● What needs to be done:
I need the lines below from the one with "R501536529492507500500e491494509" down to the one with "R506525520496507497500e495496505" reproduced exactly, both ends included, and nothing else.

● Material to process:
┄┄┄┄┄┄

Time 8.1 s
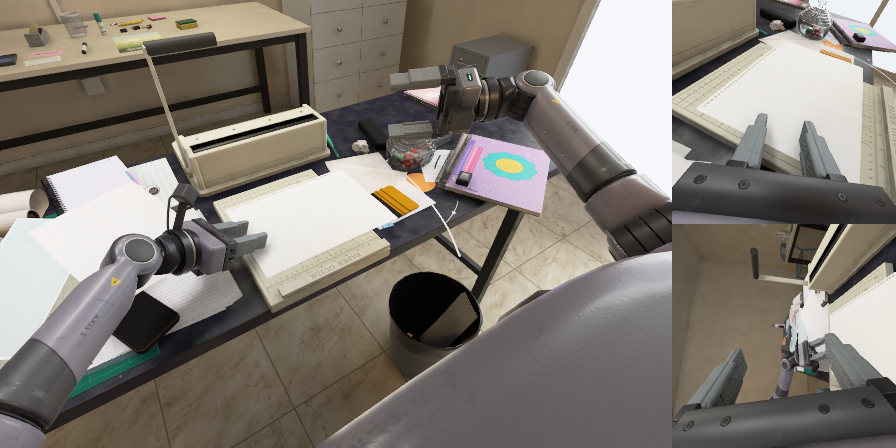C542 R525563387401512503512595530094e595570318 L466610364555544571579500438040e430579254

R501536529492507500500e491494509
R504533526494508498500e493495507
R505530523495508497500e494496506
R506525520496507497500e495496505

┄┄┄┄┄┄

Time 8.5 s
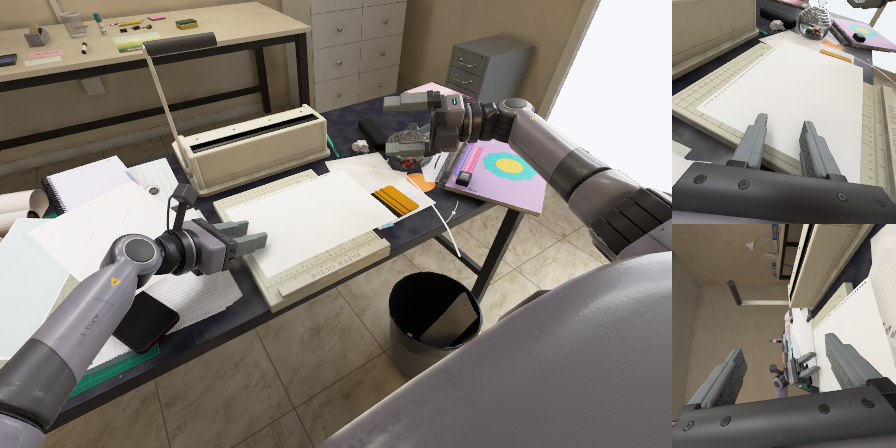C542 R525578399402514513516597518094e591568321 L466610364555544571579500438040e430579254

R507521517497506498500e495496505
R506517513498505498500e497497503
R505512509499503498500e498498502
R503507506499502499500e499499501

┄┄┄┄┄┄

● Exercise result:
R501536529492507500500e491494509
R504533526494508498500e493495507
R505530523495508497500e494496506
R506525520496507497500e495496505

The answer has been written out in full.